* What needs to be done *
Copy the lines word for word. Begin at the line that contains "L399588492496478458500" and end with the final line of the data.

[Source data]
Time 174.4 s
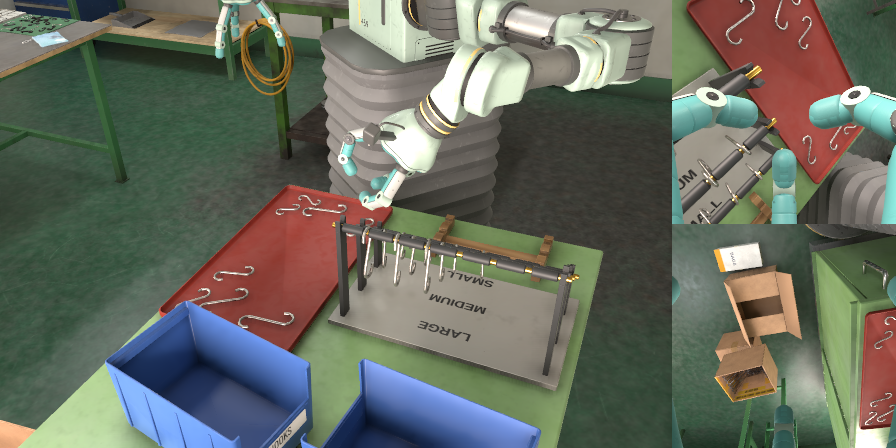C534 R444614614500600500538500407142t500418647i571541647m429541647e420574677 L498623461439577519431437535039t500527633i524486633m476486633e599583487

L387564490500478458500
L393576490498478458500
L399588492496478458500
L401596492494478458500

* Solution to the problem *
L399588492496478458500
L401596492494478458500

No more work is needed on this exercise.